GDC 2017: Epic Games’ Ghost Paint Lets You Airbrush and Tag Worry-free

by Tal Blevins • March 1st, 2017

What started as a passion project for principal artist Shane Caudle has turned into a full-blown VR creation experience. Having worked on titles ranging from Unreal in 1998 to the Gears of War series more recently, Shane is an Epic Games vet, but this is his first VR project. He says he was drawn to VR (pun absolutely intended) because of how real and immersive everything felt on the platform, so he wanted to combine his passion for both digital entertainment and art into a VR experience.

Similar to Kingspray, Ghost Paint allows you to spray paint and tag various surfaces all while donning your Vive headset.
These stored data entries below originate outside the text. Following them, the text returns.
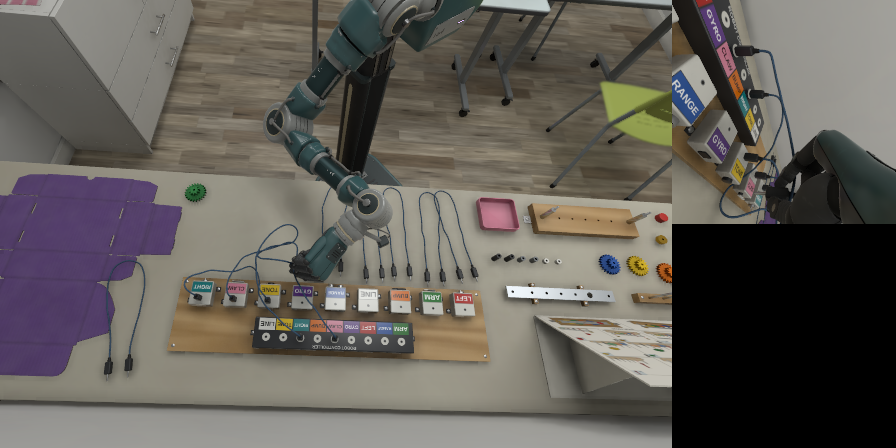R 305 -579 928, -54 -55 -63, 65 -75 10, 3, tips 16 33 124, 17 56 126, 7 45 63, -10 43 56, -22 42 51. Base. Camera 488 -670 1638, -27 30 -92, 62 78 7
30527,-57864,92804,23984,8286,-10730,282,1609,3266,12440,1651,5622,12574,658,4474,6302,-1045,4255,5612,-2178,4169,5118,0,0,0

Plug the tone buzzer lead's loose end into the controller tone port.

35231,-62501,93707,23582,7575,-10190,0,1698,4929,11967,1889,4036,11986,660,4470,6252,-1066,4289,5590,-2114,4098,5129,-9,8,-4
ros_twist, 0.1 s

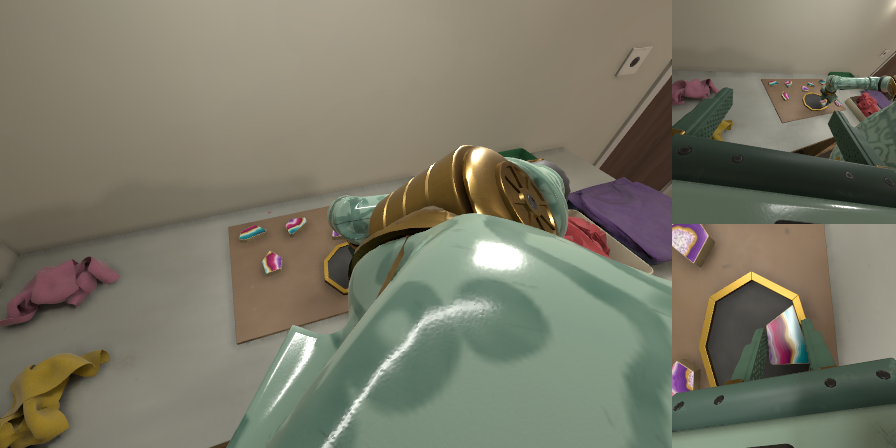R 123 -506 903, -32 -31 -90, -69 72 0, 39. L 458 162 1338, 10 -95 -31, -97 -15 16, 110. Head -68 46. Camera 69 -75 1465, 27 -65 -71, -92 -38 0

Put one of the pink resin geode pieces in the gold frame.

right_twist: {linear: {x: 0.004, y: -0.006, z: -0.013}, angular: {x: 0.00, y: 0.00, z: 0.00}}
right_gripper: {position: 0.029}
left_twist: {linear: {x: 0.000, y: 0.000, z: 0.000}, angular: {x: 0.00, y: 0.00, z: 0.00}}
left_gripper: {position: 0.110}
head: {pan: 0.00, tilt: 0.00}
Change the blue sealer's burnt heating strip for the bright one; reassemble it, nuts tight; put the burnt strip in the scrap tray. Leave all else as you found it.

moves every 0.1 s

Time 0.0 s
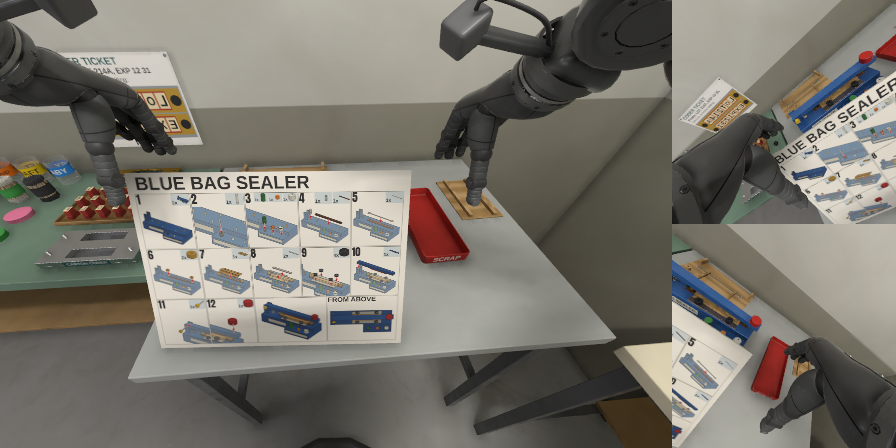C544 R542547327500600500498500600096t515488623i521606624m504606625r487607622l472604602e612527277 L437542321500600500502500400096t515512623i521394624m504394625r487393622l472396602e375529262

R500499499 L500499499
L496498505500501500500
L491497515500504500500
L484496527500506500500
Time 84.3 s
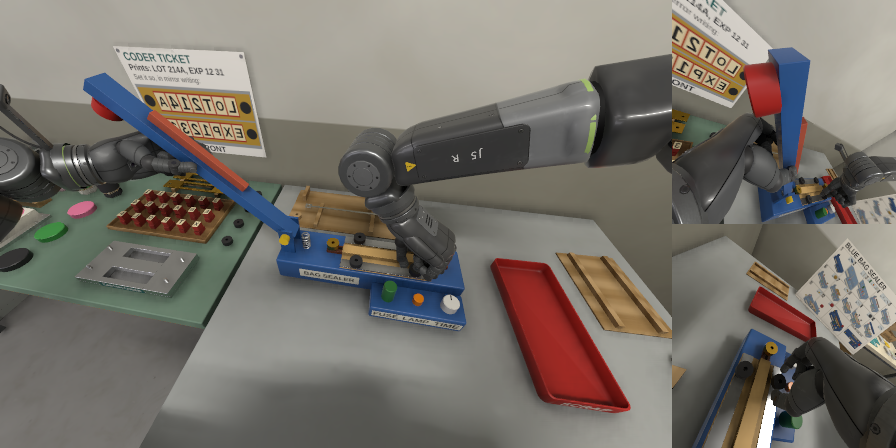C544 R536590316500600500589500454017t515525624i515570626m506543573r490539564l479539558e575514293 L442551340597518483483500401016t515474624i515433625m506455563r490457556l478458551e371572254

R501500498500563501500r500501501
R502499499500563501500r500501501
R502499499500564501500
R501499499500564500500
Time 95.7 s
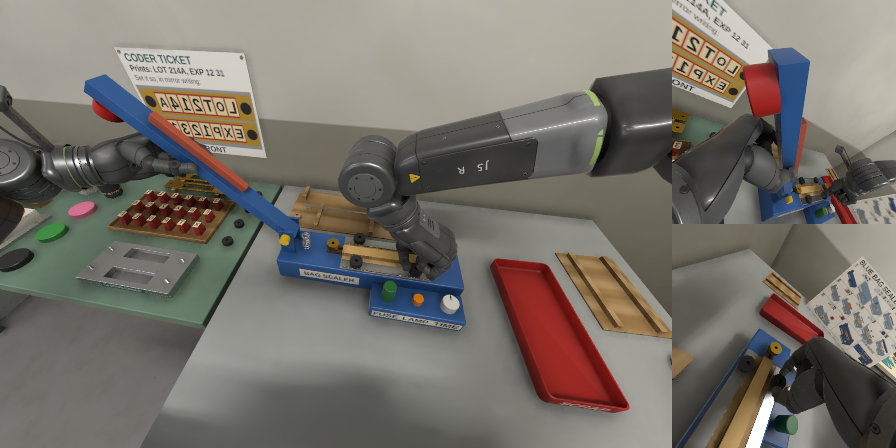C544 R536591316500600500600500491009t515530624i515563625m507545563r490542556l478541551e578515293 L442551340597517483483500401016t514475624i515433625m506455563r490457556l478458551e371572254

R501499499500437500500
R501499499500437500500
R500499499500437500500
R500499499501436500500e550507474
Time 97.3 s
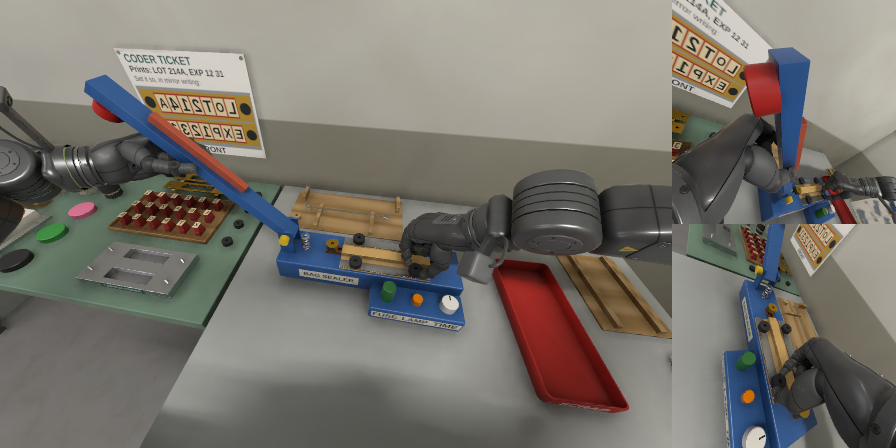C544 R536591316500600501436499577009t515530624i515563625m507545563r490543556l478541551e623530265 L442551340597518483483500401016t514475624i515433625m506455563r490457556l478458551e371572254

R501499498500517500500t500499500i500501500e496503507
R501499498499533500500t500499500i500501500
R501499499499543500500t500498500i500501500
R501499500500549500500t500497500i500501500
As you would expect, the paint acts very realistically, complete with drips and overspray, and the various surfaces you can paint on – ranging from brick walls to canvases to unpainted 3D monkey-like figures like you might see around major cities – give an underlying texture to the final creation. There are also a variety of locales such as alleyways, concrete drainage channels and city buildings where you can plop and tag to your heart’s desire.
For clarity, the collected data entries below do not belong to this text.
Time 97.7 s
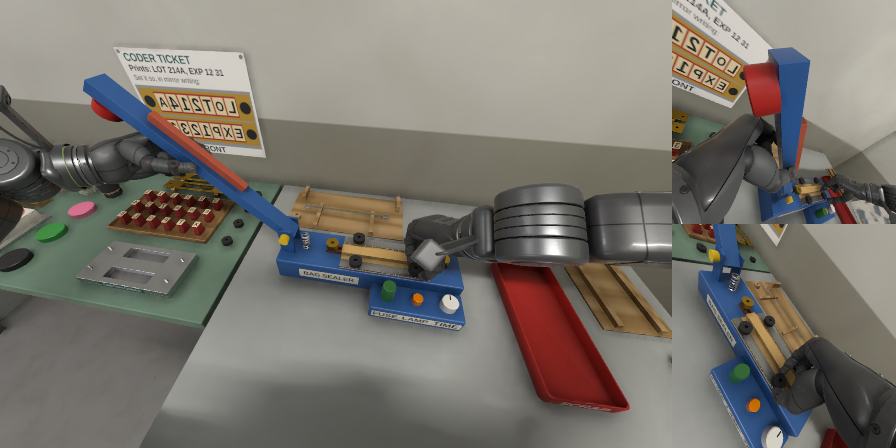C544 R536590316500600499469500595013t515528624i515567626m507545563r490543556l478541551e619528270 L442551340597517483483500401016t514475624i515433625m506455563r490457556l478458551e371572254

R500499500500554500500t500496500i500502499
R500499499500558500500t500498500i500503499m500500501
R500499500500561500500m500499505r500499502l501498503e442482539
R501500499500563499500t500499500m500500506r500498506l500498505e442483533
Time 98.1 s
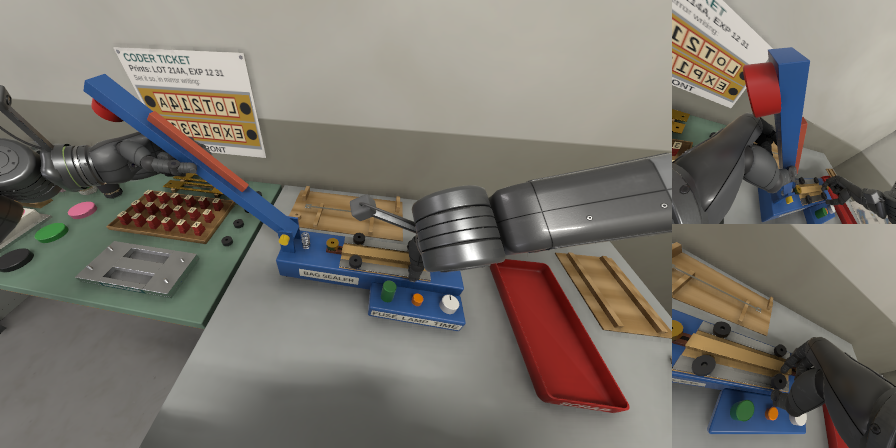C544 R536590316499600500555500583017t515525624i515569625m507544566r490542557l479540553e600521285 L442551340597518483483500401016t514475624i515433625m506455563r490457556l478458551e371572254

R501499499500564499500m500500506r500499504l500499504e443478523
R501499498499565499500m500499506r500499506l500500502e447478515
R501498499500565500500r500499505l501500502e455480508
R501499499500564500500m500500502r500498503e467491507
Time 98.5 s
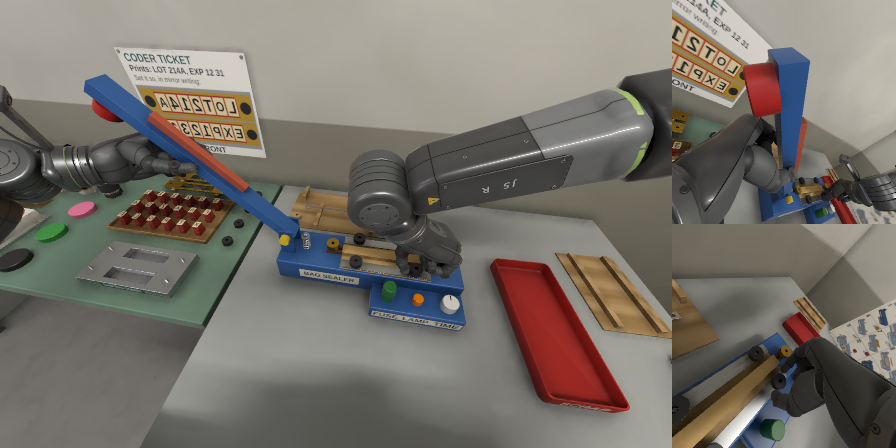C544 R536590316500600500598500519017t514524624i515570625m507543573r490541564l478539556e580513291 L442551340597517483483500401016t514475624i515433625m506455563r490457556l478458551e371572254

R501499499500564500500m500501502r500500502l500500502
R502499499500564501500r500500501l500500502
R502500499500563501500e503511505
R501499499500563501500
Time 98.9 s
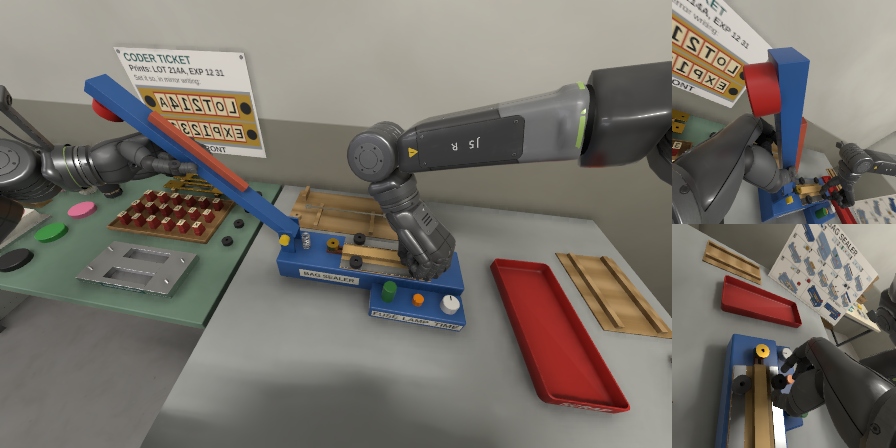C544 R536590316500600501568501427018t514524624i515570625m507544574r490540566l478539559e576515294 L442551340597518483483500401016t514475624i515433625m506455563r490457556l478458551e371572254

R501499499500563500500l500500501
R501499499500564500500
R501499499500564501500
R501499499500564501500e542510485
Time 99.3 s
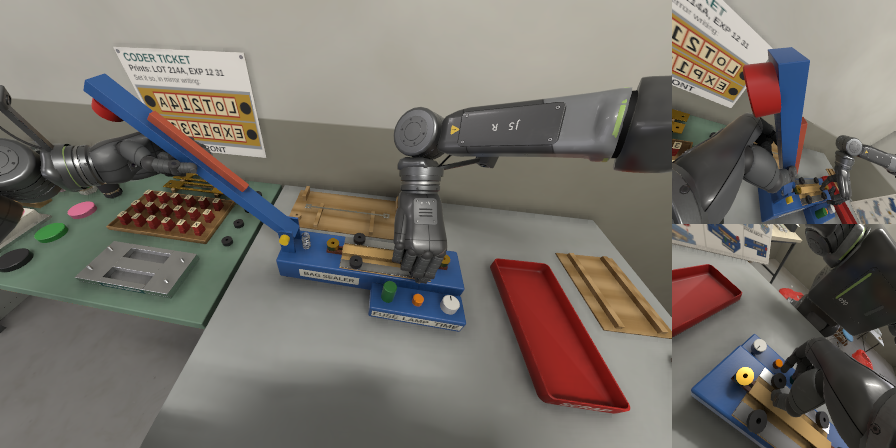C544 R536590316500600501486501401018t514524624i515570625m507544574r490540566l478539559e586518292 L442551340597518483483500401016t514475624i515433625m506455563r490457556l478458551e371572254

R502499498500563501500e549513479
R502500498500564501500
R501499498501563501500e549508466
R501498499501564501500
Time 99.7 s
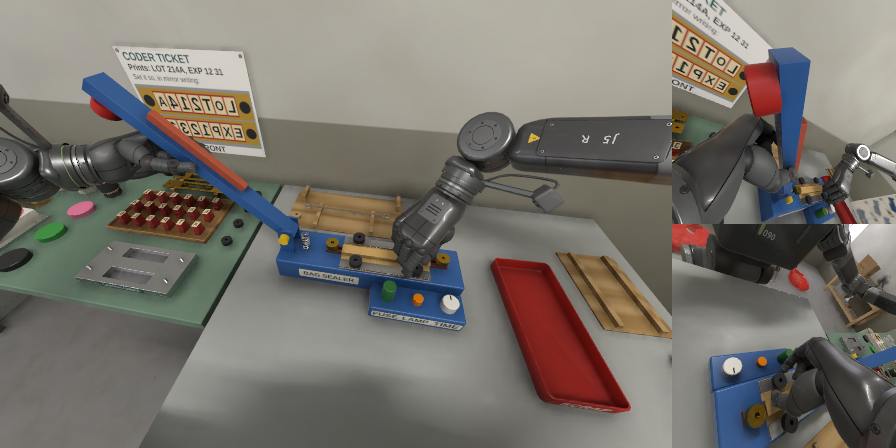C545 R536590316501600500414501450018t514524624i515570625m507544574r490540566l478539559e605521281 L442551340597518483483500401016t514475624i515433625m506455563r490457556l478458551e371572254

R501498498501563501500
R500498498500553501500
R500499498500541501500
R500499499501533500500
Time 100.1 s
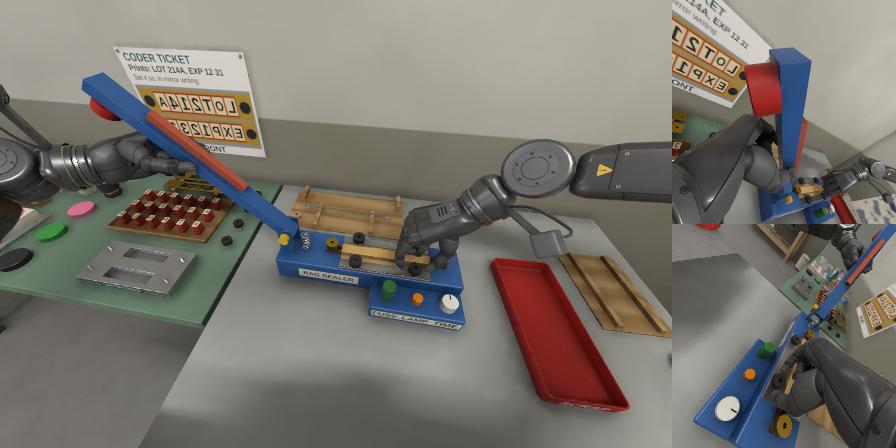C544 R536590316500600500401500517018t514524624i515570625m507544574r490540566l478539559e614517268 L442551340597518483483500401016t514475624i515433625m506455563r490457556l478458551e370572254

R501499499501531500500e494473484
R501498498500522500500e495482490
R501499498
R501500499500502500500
Ghost Paint includes a very realistic airbrush simulation as well, which is no surprise given Shane’s background. “I used to be an airbrush artist at the mall,” Shane explains, “and I held the Vive controller horizontally in my hand and thought, ‘hey, that’s kinda like an airbrush.’” The Vive controller does indeed work like an airbrush, allowing you to change the air pressure depending on how you move your thumb over the trackpad, and control paint spread and concentration depending on how far away from the surface you are.


While Shane was able to create some beautiful pieces freehand, as an amateur, mine weren’t nearly as polished. But with the included stencils I was quickly able to feel like an expert tagger without the worry of getting thrown in jail. The fully-scalable stencils look like they’re made of cardboard, which I thought was a nice touch, and the app includes a variety of multi-layer stencils as well, so you can easily shade and add highlights, giving your creations depth and detail.


I also enjoyed playing around with the mirror function which allows you to duplicate a reverse image of anything you’re painting, so you can get some nice symmetrical designs. After finishing your creations you can take screenshots in 4K and in different formats and shapes such as square for uploading to Instagram.

While Ghost Paint felt great and full-featured in its current state, Shane says he still wants to tweak it a bit, add some more stencils and give it a little more polish before release, but it shouldn’t be too much longer until you’re airbrushing with your Vive.